Reputation: 11
i have a big N*1 name array
i am currently using goroutine to calculate the edit distance of a name among each other
the question is the results at [B] [C] are different, maybe like
ABC BCD 7
ABC BCD 3
there are 20000 records in names
var names []string
divide names into two chunks
nameCount := len(names)
procs := 2
chunkSize := nameCount / procs
channel
ch := make(chan int)
var wg sync.WaitGroup
for i := 0; i < procs; i++ { //create two goroutines
start := i * chunkSize
end := (i+1)*chunkSize - 1
fmt.Println(start, end) //get slice start and end
wg.Add(1)
go func(slices []string, allnames []string) {
for _, slice := range slices {
minDistance = 256
distance := 0
sum := 0
for _, name := range allnames {
distance = calcEditDist(slice, name) //get the LD [A]
sum += 1
if distance > 0 && distance < minDistance {
minDistance = distance
fmt.Println(slice, name, distance) //[B]
fmt.Println(slice, name, calcEditDist(slice, name)) //[C]

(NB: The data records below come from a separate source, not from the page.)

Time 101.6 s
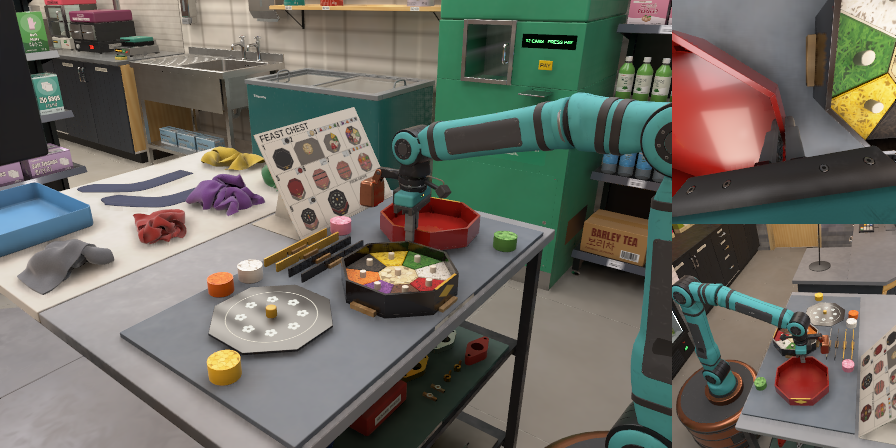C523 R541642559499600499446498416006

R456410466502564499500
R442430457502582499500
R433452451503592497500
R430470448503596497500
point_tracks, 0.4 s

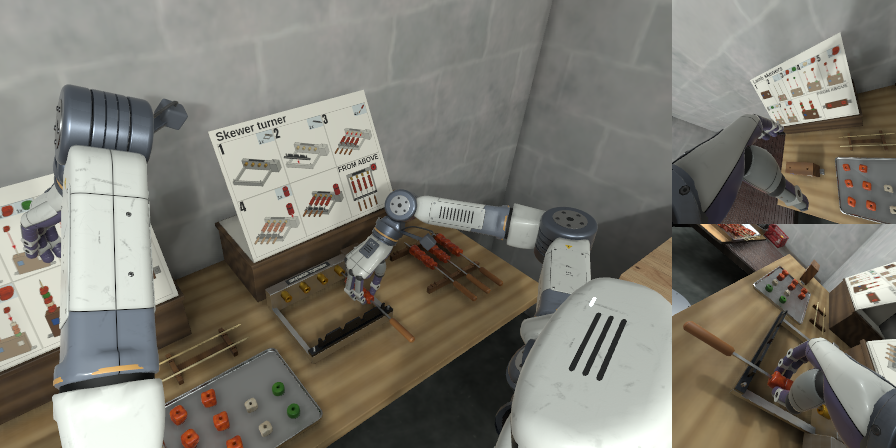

} else if distance == minDistance {
fmt.Println(slice, name, distance)
fmt.Println(slice, name, calcEditDist(slice, name))
}
}
// for _, name := range allnames {
// fmt.Println(slice, name)
// }
ch <- sum
// fmt.Println(len(allnames), slice)
break
}
wg.Done()
}(names[start:end], names)
}
i placed the calcEditDist @https://github.com/copywrite/keyboardDistance/blob/master/parallel.go
PS:
if i declare
var dp [max][max]int
in calcEditDist as local variable instead of global, the results are right, but is incredibly slow
UPDATE 1
Thanks all buddy,i take the great advice below in three steps
1) i shrinked the dp to a much reasonable size, like 100 or even smaller, DONE
2) i put the dp declaration in each goroutine and pass its pointer as Nick said, DONE
3) later i will try to dynamically alloc dp, LATER
the performance improved steeply, ╰(°▽°)╯
Upvotes: 1
Views: 192
Reputation: 54079
As you've identified in your posting, having dp
as a global variable is the problem.
Allocating it each time in CalcEditDistance
is too slow.
You have two possible solutions.
1) you only need 1 dp
array per go-routine, so allocate it in the for loop loop and pass a pointer to it (don't pass the array directly as arrays pass by value which will involve a lot of copying!)
for i := 0; i < procs; i++ { //create two goroutines
start := i * chunkSize
end := (i+1)*chunkSize - 1
fmt.Println(start, end) //get slice start and end
wg.Add(1)
go func(slices []string, allnames []string) {
var dp [max][max]int // allocate
for _, slice := range slices {
minDistance = 256
distance := 0
sum := 0
for _, name := range allnames {
distance = calcEditDist(slice, name, &dp) // pass dp pointer here
Change calcEditDist to take the dp
func CalcEditDist(A string, B string, dp *[max][max]int) int {
lenA := len(A)
lenB := len(B)
2) Re-write your calcEditDistance
so it doesn't need the massive O(N^2) dp array.
If you study the function carefully it only ever accesses a row up and a column to the left, so all the storage you actually need is a previous row and a previous columns which you could allocate dynamically at very little cost. This would make it scale to any length of string too.
That would need a bit of careful thought though!
Upvotes: 1